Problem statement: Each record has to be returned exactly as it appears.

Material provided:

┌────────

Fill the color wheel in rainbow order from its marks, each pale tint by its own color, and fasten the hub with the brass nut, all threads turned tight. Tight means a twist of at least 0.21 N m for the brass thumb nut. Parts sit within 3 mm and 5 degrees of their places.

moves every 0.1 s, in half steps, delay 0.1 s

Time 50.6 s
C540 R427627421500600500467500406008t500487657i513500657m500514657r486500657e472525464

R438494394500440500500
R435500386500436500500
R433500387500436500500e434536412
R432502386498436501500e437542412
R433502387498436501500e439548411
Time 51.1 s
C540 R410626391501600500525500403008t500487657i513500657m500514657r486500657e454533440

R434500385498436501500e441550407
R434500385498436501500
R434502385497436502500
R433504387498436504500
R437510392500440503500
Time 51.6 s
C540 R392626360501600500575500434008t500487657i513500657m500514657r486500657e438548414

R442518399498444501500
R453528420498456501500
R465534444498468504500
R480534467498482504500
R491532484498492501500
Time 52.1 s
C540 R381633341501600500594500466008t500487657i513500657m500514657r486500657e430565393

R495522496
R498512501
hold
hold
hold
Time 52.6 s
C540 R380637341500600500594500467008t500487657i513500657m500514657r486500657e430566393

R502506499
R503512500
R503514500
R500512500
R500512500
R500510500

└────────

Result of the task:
Fill the color wheel in rainbow order from its marks, each pale tint by its own color, and fasten the hub with the brass nut, all threads turned tight. Tight means a twist of at least 0.21 N m for the brass thumb nut. Parts sit within 3 mm and 5 degrees of their places.

moves every 0.1 s, in half steps, delay 0.1 s

Time 50.6 s
C540 R427627421500600500467500406008t500487657i513500657m500514657r486500657e472525464

R438494394500440500500
R435500386500436500500
R433500387500436500500e434536412
R432502386498436501500e437542412
R433502387498436501500e439548411
Time 51.1 s
C540 R410626391501600500525500403008t500487657i513500657m500514657r486500657e454533440

R434500385498436501500e441550407
R434500385498436501500
R434502385497436502500
R433504387498436504500
R437510392500440503500
Time 51.6 s
C540 R392626360501600500575500434008t500487657i513500657m500514657r486500657e438548414

R442518399498444501500
R453528420498456501500
R465534444498468504500
R480534467498482504500
R491532484498492501500
Time 52.1 s
C540 R381633341501600500594500466008t500487657i513500657m500514657r486500657e430565393

R495522496
R498512501
hold
hold
hold
Time 52.6 s
C540 R380637341500600500594500467008t500487657i513500657m500514657r486500657e430566393

R502506499
R503512500
R503514500
R500512500
R500512500
R500510500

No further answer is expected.